Он искоса оглядывал нахмуренные лица. Теперь каждый видит, что это не киевлянин за ними последовал и догнал, не местный полянин наткнулся случайно, а кто-то из своих. Кому доверяют, от кого не сторожатся. Он видел, как Влад переговорил с дружинниками, и те разобрались по двое. Понятно, теперь по одному отлучаться – слишком большая роскошь. Лучше пусть хоть и подозревают друг друга, но приглядывают.
Влад, подрагивая плечами от утреннего холода, подошел к Ингвару. Ссадина на лбу еще пламенела, но подвойский чисто по-мужски не обращал внимания на такие мелочи.
– Добротный лук, – сказал он со странным выражением. – Очень даже. И стрелы.
– Ты хоть проверил, – спросил Ингвар, – чей?
– Да, – ответил Влад с тем же выражением.
– И, конечно, не обнаружил владельца?
Влад покачал головой:
– Как ты мог такое обо мне подумать? Ай-яй-яй!
– Обнаружил? – не поверил Ингвар.
– Без труда.
– Так чей? Не тяни кота за хвост.
Влад развел руками:
– Будешь обрадован даже больше, чем сам думаешь.
– Почему?
– Это твой лук. Ты давно его вынимал из чехла?

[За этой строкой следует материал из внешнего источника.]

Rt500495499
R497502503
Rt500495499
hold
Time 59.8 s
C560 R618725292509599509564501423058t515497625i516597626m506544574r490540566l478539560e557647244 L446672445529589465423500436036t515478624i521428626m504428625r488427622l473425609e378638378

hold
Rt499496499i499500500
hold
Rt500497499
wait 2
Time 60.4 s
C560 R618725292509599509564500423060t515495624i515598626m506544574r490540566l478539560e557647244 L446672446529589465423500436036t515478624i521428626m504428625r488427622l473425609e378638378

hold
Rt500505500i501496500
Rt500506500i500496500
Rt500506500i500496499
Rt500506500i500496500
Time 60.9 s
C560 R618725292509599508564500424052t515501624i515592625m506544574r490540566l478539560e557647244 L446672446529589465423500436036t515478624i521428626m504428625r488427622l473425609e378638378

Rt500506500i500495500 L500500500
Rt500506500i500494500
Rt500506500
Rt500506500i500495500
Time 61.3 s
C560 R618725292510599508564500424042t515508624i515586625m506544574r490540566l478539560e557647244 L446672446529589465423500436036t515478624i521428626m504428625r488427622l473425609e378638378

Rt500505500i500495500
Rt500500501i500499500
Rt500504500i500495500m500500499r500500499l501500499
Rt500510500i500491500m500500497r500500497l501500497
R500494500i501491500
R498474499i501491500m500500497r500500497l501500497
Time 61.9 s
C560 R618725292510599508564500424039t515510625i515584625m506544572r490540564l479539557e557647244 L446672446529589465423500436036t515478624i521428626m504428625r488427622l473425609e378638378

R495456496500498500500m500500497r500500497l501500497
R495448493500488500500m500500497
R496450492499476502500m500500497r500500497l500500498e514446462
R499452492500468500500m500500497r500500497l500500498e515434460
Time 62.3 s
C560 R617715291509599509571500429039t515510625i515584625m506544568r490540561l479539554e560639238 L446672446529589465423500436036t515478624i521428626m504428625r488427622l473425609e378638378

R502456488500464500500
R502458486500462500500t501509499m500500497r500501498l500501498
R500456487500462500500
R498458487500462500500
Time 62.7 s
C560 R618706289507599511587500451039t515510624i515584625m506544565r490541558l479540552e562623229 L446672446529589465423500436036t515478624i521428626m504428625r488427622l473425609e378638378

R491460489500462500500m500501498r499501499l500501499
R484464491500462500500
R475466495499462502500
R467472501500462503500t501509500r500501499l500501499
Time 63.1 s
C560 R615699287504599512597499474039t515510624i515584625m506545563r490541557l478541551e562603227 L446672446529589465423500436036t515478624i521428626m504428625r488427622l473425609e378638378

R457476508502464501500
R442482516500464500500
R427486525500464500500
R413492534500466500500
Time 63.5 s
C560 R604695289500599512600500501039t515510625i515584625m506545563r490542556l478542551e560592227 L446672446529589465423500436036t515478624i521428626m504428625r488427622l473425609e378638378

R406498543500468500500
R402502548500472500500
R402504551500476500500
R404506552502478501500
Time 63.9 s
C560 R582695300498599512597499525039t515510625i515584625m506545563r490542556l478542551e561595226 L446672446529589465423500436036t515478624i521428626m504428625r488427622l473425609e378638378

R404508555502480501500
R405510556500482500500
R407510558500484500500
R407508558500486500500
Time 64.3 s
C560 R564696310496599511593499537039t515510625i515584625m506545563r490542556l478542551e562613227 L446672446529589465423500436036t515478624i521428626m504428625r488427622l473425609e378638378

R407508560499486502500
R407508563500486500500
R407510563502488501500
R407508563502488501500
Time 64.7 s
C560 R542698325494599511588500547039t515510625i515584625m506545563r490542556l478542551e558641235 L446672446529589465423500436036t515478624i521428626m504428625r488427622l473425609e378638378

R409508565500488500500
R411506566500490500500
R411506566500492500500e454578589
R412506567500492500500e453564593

Ингвар скрипнул зубами. Он не любил стрелять из лука, потому возил чаще на заводном коне. И хотя лук достался очень хороший, сам князь Олег подарил, но Ингвар больше любил честную схватку грудь в грудь, когда видишь лицо врага, зришь в его глаза.
– Черт бы побрал…
– Это вместо спасибо? – обиделся Влад. – Я такой лук тебе вернул! Рудый прав, не все возвращать надо.
Настроение Ингвара испортилось. У кого-то хватило наглости подкрасться к спящему, вытащить лук из чехла, достать стрелы из тулы. Вовремя проснулся, пошел во тьму, и тогда убийца отправился следом. Судя по всему, кто-то из его дружины. И очень умелый и хладнокровный стрелок!
Пока седлали коней, он наклонился к Ольхе. Она все еще спала, теперь лицо было спокойное, умиротворенное. Чувствуя, что больше оттягивать нельзя, он тронул ее за плечо:
– Пора…
Она открыла глаза, еще затуманенные сном, улыбнулась. Ингвар не мог шелохнуться. Улыбка была настолько чистая и светлая, даже радостная, что он разорвал бы того, кому она предназначалась на самом деле. Убил бы и напился его теплой крови!
– Пора, – повторил он уже суше, – надо ехать.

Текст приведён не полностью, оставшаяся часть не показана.